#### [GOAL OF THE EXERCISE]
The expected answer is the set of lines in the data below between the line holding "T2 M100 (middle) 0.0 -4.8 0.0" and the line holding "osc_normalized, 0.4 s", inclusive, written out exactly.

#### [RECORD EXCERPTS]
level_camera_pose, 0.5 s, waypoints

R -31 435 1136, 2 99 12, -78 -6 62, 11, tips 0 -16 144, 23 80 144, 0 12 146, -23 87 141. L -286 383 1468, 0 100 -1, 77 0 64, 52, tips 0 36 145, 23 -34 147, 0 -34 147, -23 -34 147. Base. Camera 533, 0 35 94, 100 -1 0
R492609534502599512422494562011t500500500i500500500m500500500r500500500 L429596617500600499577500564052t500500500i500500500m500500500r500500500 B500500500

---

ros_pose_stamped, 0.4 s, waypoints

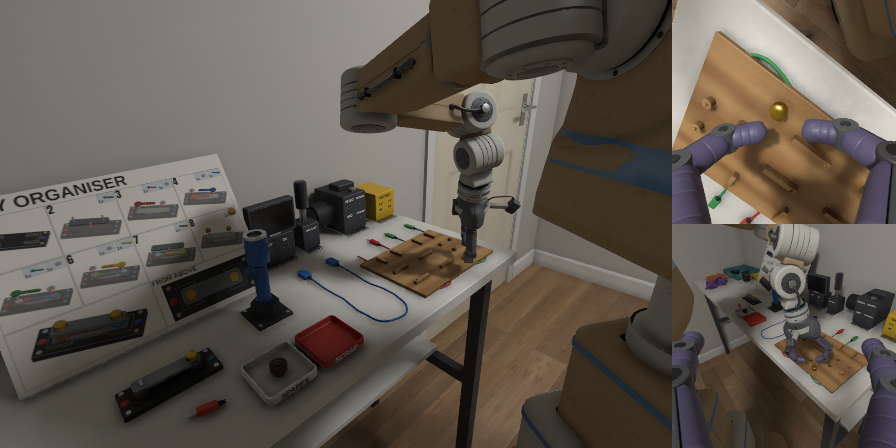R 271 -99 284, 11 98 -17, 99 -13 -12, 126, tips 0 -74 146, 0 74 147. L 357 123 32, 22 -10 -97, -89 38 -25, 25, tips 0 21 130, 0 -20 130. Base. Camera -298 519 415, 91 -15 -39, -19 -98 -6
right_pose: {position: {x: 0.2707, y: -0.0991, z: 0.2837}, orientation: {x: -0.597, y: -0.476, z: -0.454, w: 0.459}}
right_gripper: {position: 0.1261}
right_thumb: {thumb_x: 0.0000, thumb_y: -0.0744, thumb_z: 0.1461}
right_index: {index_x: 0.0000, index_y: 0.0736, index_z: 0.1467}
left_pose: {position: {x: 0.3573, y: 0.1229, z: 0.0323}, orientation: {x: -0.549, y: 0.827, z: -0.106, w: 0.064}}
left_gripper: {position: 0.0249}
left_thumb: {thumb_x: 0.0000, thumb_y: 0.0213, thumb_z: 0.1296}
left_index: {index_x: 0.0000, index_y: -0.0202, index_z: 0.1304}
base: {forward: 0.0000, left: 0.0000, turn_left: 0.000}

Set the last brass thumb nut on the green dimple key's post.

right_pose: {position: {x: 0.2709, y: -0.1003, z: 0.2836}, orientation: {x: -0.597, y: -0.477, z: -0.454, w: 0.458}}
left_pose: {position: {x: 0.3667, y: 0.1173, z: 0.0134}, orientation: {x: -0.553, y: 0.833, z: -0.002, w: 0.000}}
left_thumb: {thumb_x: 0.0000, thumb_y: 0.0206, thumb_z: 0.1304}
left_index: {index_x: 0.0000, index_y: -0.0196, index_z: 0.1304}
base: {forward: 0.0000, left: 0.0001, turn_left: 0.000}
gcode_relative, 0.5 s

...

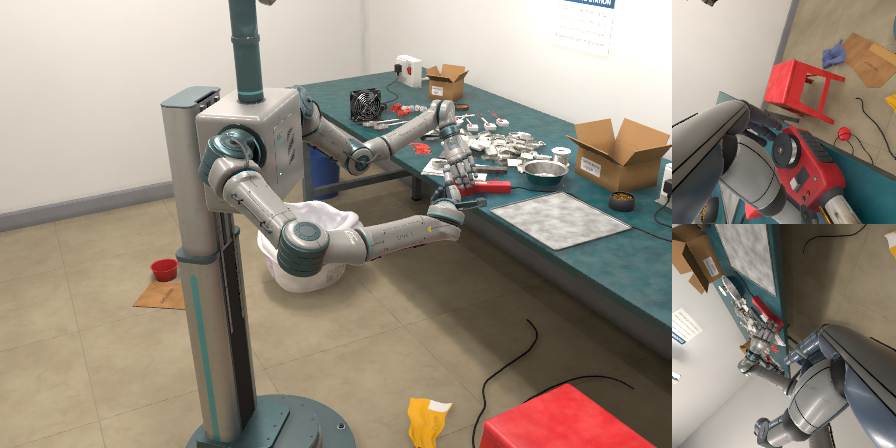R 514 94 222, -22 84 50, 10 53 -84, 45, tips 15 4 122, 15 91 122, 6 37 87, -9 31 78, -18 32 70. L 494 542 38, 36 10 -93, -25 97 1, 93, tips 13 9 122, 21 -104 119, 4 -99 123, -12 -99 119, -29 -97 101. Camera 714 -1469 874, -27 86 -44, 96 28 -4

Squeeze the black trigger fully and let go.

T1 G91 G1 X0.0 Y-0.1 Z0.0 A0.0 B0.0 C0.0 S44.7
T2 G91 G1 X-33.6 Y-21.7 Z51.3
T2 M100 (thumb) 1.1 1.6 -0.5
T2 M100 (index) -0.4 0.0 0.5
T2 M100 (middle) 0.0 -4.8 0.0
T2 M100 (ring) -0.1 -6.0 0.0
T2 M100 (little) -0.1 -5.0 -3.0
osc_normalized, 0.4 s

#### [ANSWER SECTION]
T2 M100 (middle) 0.0 -4.8 0.0
T2 M100 (ring) -0.1 -6.0 0.0
T2 M100 (little) -0.1 -5.0 -3.0
osc_normalized, 0.4 s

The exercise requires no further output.